I am trying to build a logistic regression model on the sklearn iris dataset. However, my model isn’t converging and my results do not look right.
import pymc3 as pm
from sklearn.datasets import load_iris
iris = load_iris()
X = iris.data[:, :2]
y = ((iris.target != 0) * 1).reshape(-1, 1)
print(f"X shape is {X.shape}, y shape is {y.shape}")
link = pm.math.sigmoid
with pm.Model():
alpha = pm.Normal('alpha', mu=0, sd=10)
beta = pm.Normal('beta', mu=0, sd=10, shape=(X.shape[1], 1))
yhat = pm.Deterministic("p", link(alpha + pm.math.dot(X, beta)))
pm.Bernoulli("y", p=p, observed=y)
trace = pm.sample(1000, tune=10000, progressbar=True)
Any tips on how to best debug this? It seems as if it should be relatively straight forward but I am unsure where I am going wrong…
Hi Jordan
A few small issues that I can see. The shape of y should be 1dimensional so (150,)
likewise beta should have shape=(X.shape[1])
rather than shape=(X.shape[1], 1)
A bigger issue is the width of the priors you use with Normal(..., sd=10)
. I would recommend sd=1
. Given your inputs, X, a beta value of more than 10 doesn’t make sense, apriori we’d think a value in range abs 0-5 might make sense. So a Normal(..., sd=1)
can cover that whereas sd=10
is too wide.
.
The sampling should be much better after these changes and you can lower the number of tuning samples to a more reasonable number like 1,000, rather than 10,000
Hi Nkaimcaudle,
Thanks for the response. The numbers are closer to the MLE estimate now. However, a few of the chains are still diverging and the acceptance probability is above the target. The rhat values are close to 1.
In regards to y being (150,), any comments on why not (150, 1). I understand y as a (column) vector.

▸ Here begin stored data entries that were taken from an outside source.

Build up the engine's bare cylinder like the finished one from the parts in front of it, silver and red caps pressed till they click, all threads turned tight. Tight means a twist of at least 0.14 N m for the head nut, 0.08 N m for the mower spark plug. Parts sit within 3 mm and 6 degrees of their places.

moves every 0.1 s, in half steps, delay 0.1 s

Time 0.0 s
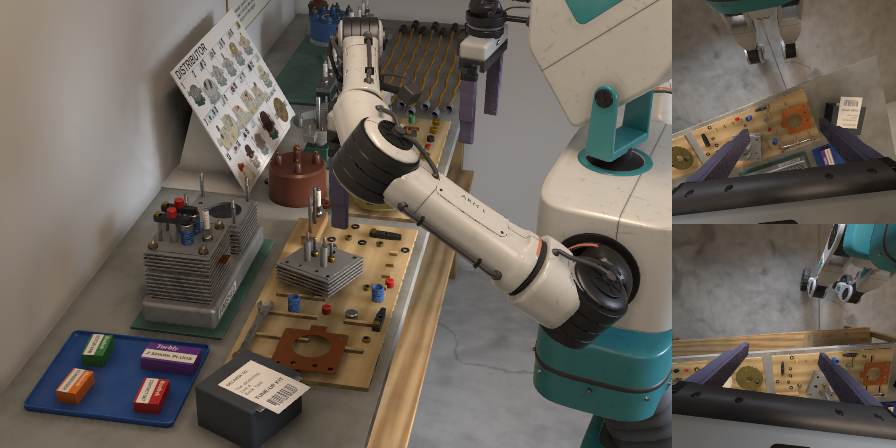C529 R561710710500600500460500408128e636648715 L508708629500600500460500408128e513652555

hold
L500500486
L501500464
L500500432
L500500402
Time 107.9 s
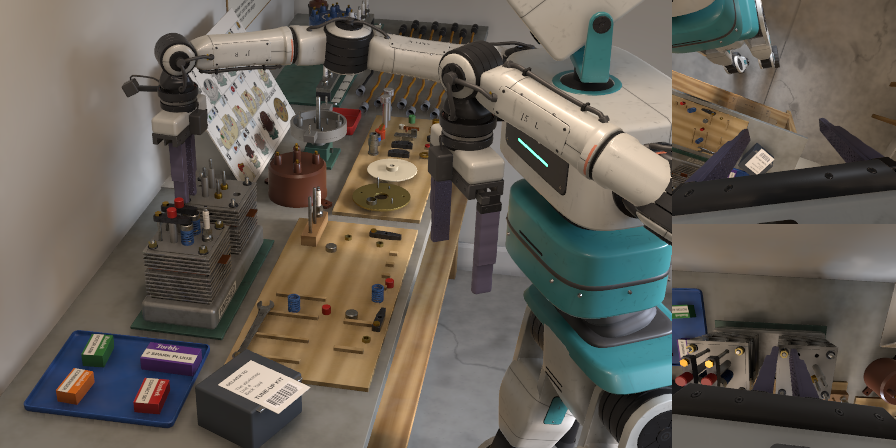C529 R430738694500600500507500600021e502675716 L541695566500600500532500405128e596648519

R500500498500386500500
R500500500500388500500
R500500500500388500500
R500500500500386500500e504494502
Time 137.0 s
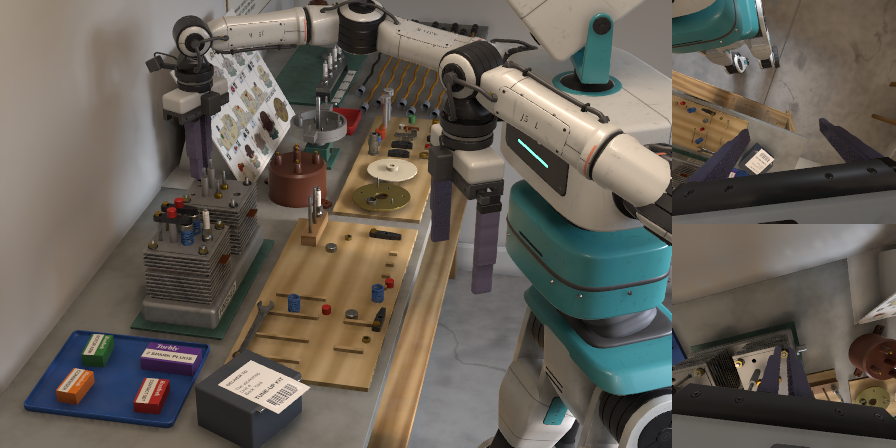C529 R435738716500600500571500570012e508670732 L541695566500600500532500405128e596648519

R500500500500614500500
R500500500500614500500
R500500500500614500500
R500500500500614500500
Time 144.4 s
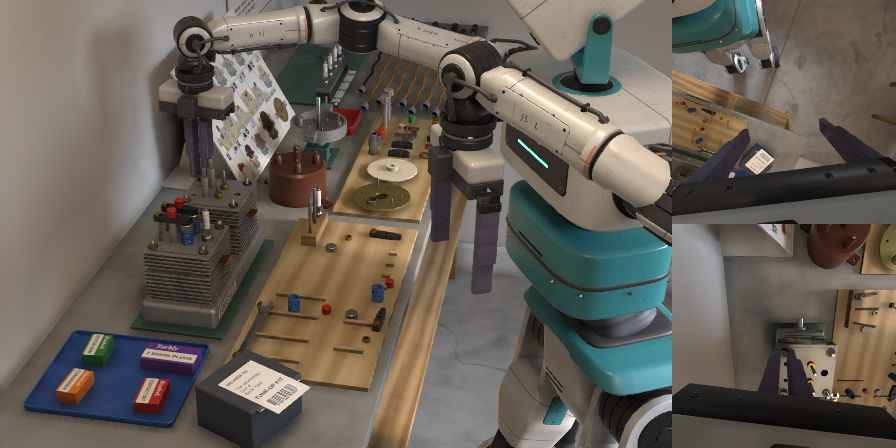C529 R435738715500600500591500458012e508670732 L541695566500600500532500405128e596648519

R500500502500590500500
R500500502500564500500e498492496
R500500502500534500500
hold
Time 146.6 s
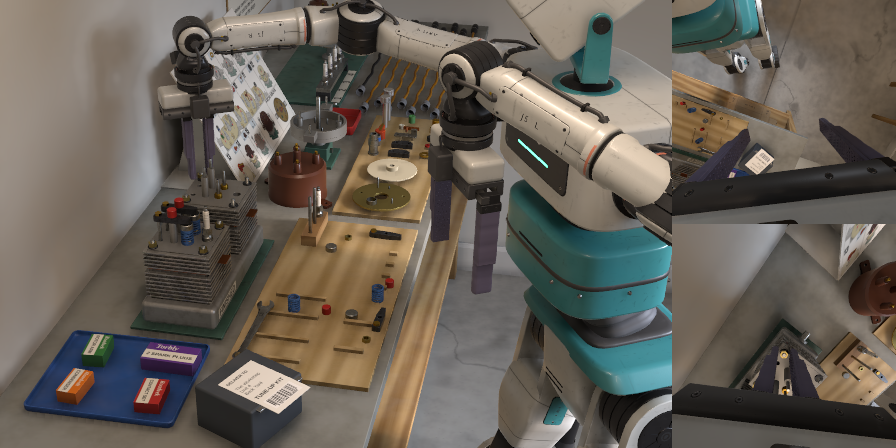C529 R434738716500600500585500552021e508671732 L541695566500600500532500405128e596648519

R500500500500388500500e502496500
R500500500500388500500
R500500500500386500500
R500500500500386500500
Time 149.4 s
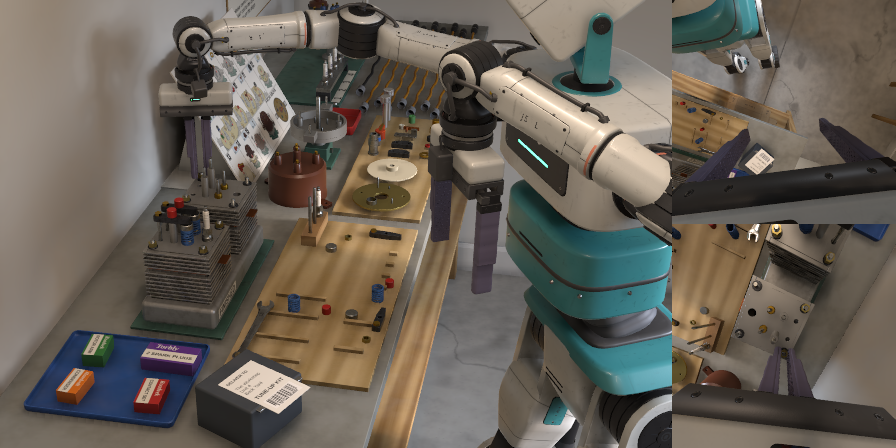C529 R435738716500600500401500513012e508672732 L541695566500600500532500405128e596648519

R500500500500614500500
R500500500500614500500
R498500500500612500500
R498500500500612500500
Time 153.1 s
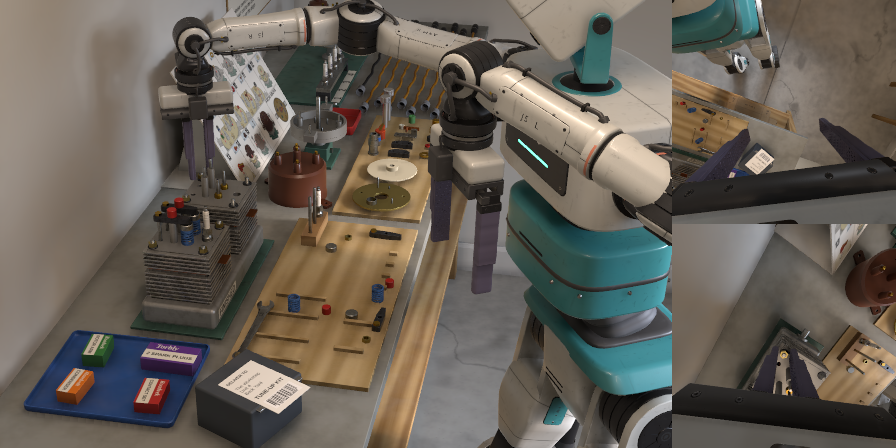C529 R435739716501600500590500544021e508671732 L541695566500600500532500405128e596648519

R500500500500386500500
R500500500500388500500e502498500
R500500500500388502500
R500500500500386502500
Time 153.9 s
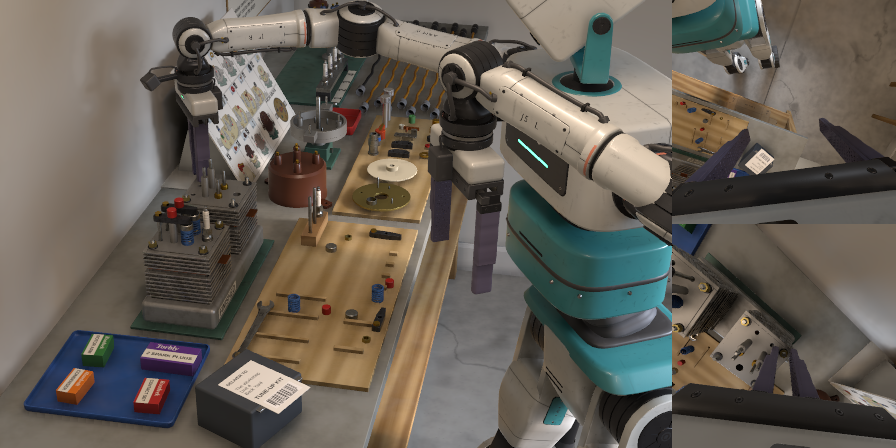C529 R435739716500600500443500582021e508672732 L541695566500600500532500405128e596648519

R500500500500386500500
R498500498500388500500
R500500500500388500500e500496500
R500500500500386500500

Your code seems wrong. You are specifying yhat but not using it in the pm.Bernoulli likelihood. Have you tried pm.Bernoulli("y", p=yhat, observed=y)
?
Good spot. That is a typo in the question. The running code had `pm.Bernoulli(“y”, p=yhat, observed=y). I I stripped the full code back for the sake of the question.